Alloyed PdxAg100−xNPs as Catalysts for Nitrite Removal

 • ACS Catalysis, 2020
Alloys consisting of hydrogenation-active metals (e.g., Pd) and non-active metals (e.g., Au, Ag, Cu) can display enhanced reactivities due to ligand and ensemble effects between the metal atoms. Combining Pd with less expensive metals, such as Ag, also provides an attractive route for lowering catalyst cost. Herein, the effect of alloy composition (the value of x) on catalyst activity for the reduction of aqueous-phase nitrite (NO2) was investigated. Results showed that Pd-rich particles (i.e., high values of x) showed the highest activity for NO2 conversion, though all alloys provided enhanced cost-normalized activities when compared to monometallic Pd.
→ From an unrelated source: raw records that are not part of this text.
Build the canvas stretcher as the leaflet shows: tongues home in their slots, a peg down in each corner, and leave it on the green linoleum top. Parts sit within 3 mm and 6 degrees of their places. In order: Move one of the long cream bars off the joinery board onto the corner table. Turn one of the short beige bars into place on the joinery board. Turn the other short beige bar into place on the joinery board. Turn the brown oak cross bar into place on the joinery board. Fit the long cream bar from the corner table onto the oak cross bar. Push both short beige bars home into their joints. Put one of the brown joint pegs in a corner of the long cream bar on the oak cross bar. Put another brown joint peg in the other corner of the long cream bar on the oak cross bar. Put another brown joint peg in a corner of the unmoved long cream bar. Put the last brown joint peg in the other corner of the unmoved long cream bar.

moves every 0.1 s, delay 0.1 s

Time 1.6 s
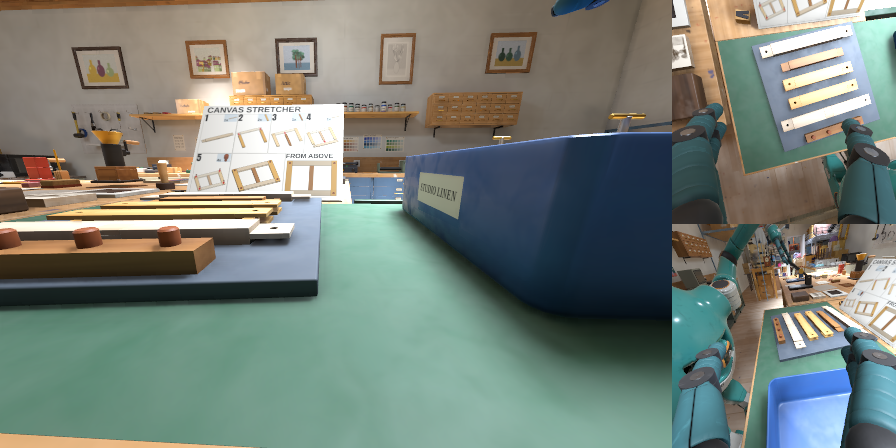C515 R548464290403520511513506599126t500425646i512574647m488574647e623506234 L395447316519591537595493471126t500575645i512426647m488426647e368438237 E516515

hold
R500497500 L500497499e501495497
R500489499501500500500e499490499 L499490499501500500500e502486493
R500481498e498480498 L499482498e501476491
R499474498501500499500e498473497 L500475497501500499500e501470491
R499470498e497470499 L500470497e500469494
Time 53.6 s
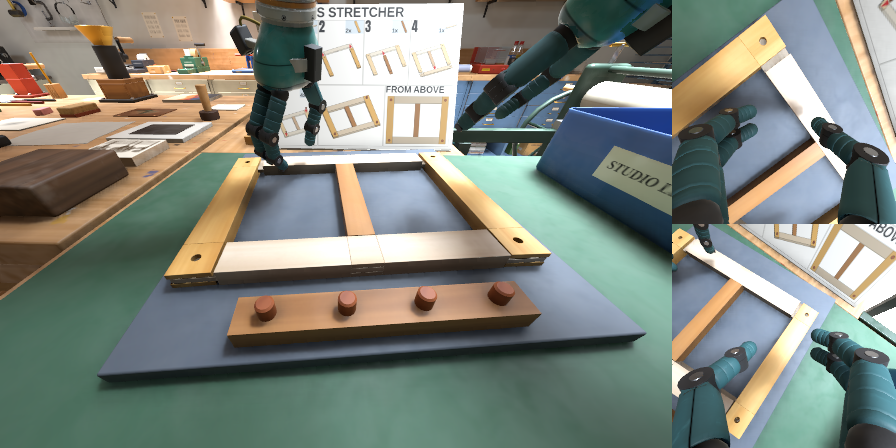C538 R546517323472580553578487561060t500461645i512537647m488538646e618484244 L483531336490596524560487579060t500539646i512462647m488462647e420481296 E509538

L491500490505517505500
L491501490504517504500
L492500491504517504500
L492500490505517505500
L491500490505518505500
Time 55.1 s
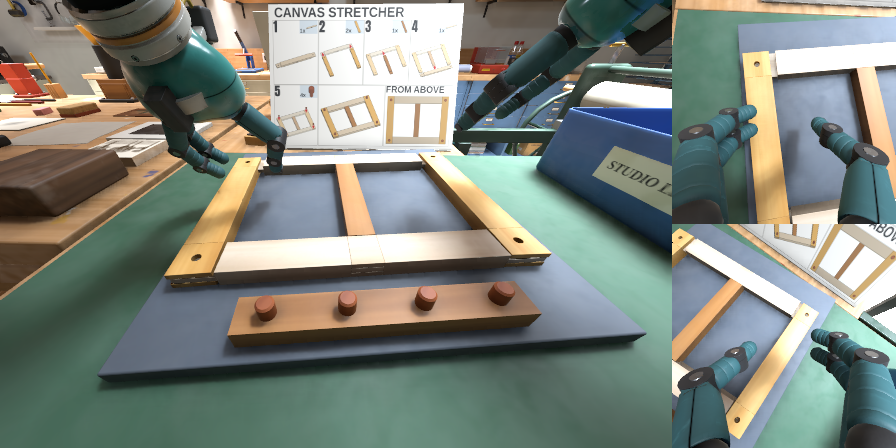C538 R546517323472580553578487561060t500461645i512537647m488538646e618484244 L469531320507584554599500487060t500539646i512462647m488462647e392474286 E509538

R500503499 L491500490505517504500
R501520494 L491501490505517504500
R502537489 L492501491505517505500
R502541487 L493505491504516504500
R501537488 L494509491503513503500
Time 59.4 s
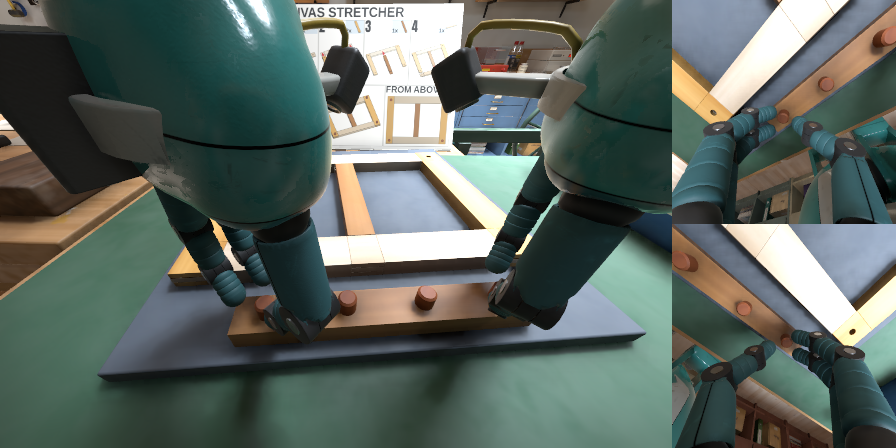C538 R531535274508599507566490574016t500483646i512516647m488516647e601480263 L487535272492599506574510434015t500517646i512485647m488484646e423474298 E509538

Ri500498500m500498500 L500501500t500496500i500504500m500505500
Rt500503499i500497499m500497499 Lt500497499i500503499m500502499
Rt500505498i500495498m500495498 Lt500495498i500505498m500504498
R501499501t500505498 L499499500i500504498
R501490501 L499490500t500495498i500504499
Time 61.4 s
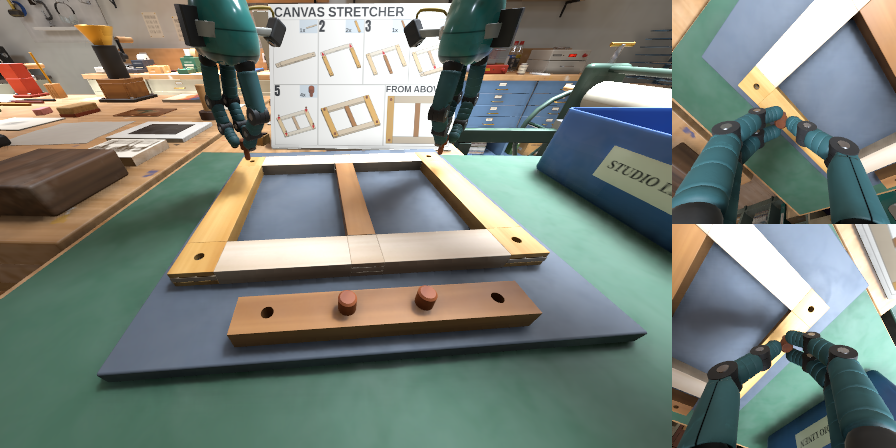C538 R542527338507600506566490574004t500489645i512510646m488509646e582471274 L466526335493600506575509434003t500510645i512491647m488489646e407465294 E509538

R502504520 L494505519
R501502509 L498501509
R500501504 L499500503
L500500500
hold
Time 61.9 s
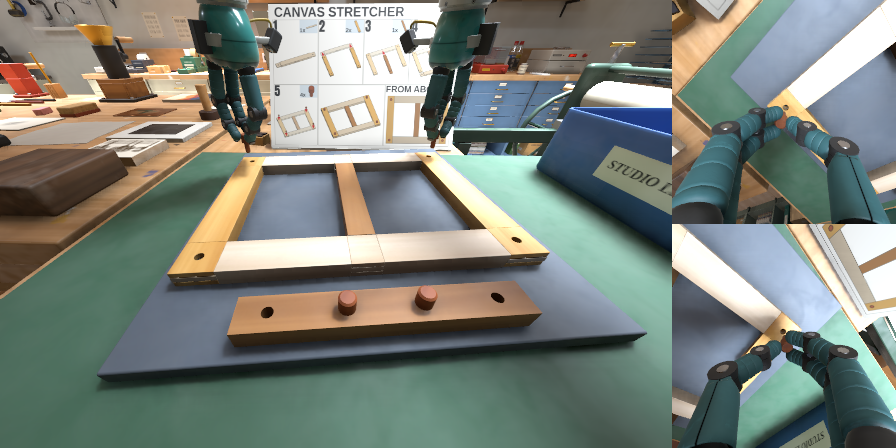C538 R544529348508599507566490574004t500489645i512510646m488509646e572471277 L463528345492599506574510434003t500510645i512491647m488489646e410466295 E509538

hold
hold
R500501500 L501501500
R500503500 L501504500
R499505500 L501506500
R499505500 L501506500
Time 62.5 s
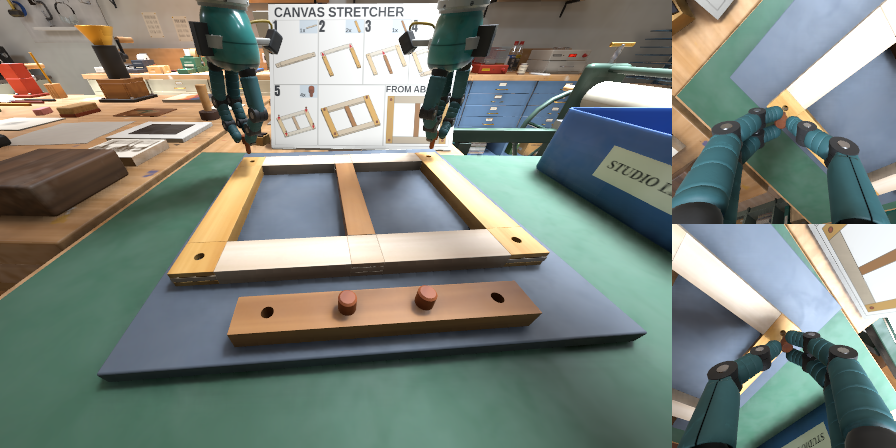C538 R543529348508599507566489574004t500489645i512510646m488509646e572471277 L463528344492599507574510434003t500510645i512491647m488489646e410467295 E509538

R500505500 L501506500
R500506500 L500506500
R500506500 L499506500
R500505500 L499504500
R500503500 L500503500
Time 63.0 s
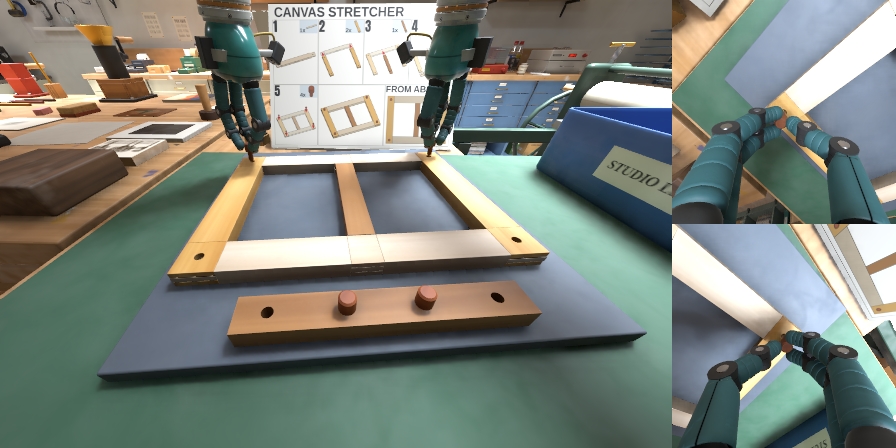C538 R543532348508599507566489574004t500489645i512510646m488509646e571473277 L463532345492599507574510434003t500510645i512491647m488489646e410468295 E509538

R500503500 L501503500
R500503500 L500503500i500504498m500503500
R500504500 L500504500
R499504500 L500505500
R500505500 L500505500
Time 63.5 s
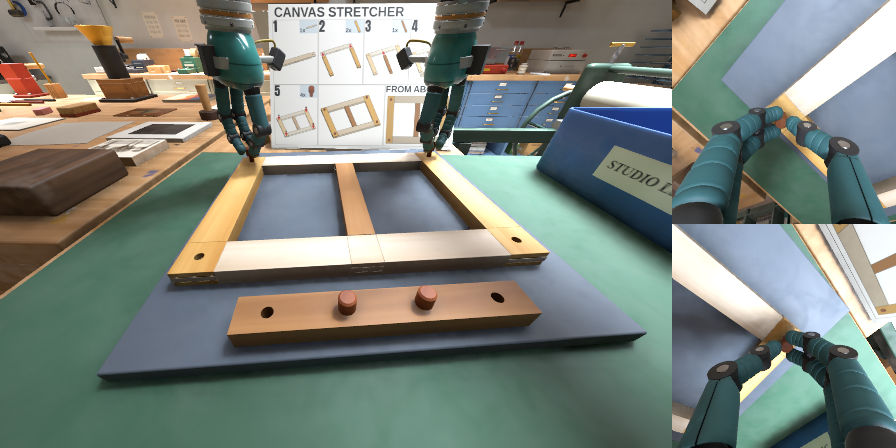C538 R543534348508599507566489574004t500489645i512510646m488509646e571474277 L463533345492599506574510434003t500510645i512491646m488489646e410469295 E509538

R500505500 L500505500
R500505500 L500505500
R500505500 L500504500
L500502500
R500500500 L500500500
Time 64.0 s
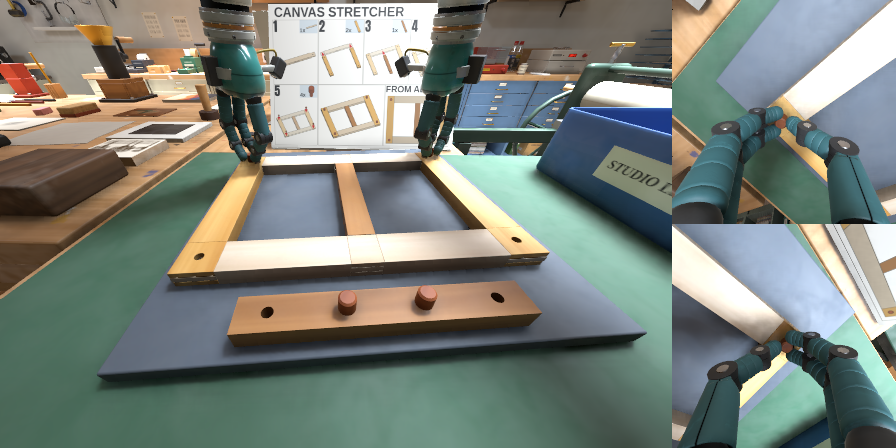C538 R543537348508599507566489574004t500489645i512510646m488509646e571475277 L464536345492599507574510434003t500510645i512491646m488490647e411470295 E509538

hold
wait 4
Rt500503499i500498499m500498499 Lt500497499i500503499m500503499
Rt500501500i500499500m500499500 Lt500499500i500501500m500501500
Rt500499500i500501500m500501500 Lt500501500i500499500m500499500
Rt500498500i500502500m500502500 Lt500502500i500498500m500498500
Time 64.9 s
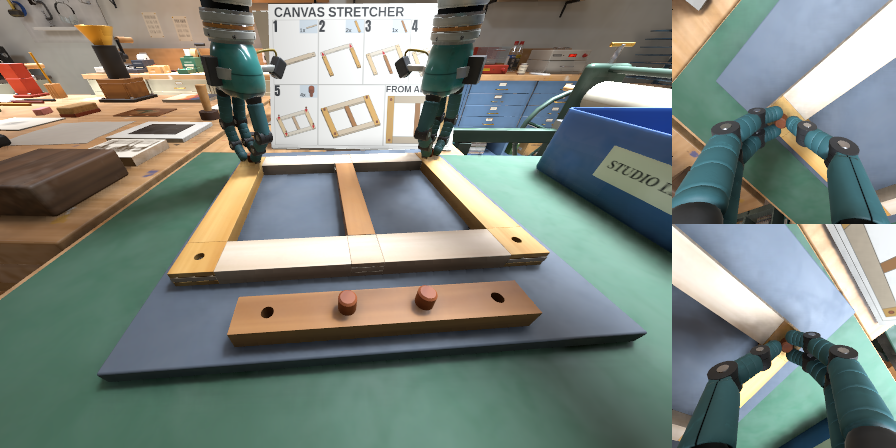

Density functional theory calculations revealed that ideal surface ensembles presented by alloying Pd and Ag were responsible for optimized N binding, and eventually faster reduction rates.

PdAg synthesis

Optimization of the Synthesis of Palladium–Silver Nanoparticles

Depsite the two metals being completely miscible across the range of composition, the synthesis of palladium–silver nanoparticles (PdAgNPs) has rarely been reported. Here, the synthesis of PdAgNPs via a microwave-assisted polyol method was optimized by testing various metal precursors, addition strategies, and heating times. Previously published strategies were adapted to prevent the loss of Ag by precipitation with counter ions. The synthesis method allowed for randomly alloyed particles with finely tunable compositions. Combining Pd with Ag in catalysts represents a convenient route for reducing the amount of Pd needed in catalysts, thus reducing financial and environmental costs, and microwave-based synthesis is an ideal method that can be easily scaled.